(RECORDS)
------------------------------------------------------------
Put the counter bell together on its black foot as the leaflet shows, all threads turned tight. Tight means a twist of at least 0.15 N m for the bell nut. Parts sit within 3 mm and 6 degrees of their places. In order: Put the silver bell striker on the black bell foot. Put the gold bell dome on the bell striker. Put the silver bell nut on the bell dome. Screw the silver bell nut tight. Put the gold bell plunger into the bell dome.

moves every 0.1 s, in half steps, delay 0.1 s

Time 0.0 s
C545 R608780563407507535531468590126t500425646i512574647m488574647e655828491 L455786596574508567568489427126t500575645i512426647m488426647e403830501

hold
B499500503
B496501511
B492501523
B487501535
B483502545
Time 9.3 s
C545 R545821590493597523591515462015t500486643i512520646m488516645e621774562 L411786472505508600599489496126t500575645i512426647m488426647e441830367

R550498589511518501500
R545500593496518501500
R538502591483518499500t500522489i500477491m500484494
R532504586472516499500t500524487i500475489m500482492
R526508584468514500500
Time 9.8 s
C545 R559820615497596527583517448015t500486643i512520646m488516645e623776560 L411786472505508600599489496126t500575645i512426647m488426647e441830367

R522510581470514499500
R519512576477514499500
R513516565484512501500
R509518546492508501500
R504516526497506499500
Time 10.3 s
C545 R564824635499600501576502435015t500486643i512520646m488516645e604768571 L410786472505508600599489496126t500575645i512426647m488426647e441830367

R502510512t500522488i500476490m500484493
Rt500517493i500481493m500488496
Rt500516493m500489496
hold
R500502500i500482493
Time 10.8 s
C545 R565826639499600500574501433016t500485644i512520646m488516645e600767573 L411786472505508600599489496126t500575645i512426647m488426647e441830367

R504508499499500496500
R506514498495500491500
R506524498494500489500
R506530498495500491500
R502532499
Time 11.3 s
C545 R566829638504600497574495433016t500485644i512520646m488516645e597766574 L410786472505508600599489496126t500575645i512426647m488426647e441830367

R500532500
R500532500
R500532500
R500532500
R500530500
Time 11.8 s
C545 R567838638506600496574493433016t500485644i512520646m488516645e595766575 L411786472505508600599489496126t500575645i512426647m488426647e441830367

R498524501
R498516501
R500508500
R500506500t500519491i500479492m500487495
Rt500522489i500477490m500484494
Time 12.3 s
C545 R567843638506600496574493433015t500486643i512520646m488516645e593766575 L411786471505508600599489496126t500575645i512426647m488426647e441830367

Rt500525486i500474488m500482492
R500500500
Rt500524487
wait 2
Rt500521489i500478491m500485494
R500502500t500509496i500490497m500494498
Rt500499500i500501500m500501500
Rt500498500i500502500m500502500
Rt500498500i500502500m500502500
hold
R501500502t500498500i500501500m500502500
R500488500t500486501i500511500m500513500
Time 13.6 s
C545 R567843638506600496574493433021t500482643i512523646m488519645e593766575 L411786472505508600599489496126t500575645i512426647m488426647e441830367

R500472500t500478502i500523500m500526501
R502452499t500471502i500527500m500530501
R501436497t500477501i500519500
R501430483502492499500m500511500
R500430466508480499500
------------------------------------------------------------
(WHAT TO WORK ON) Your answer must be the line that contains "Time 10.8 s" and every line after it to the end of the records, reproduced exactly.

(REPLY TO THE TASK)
Time 10.8 s
C545 R565826639499600500574501433016t500485644i512520646m488516645e600767573 L411786472505508600599489496126t500575645i512426647m488426647e441830367

R504508499499500496500
R506514498495500491500
R506524498494500489500
R506530498495500491500
R502532499
Time 11.3 s
C545 R566829638504600497574495433016t500485644i512520646m488516645e597766574 L410786472505508600599489496126t500575645i512426647m488426647e441830367

R500532500
R500532500
R500532500
R500532500
R500530500
Time 11.8 s
C545 R567838638506600496574493433016t500485644i512520646m488516645e595766575 L411786472505508600599489496126t500575645i512426647m488426647e441830367

R498524501
R498516501
R500508500
R500506500t500519491i500479492m500487495
Rt500522489i500477490m500484494
Time 12.3 s
C545 R567843638506600496574493433015t500486643i512520646m488516645e593766575 L411786471505508600599489496126t500575645i512426647m488426647e441830367

Rt500525486i500474488m500482492
R500500500
Rt500524487
wait 2
Rt500521489i500478491m500485494
R500502500t500509496i500490497m500494498
Rt500499500i500501500m500501500
Rt500498500i500502500m500502500
Rt500498500i500502500m500502500
hold
R501500502t500498500i500501500m500502500
R500488500t500486501i500511500m500513500
Time 13.6 s
C545 R567843638506600496574493433021t500482643i512523646m488519645e593766575 L411786472505508600599489496126t500575645i512426647m488426647e441830367

R500472500t500478502i500523500m500526501
R502452499t500471502i500527500m500530501
R501436497t500477501i500519500
R501430483502492499500m500511500
R500430466508480499500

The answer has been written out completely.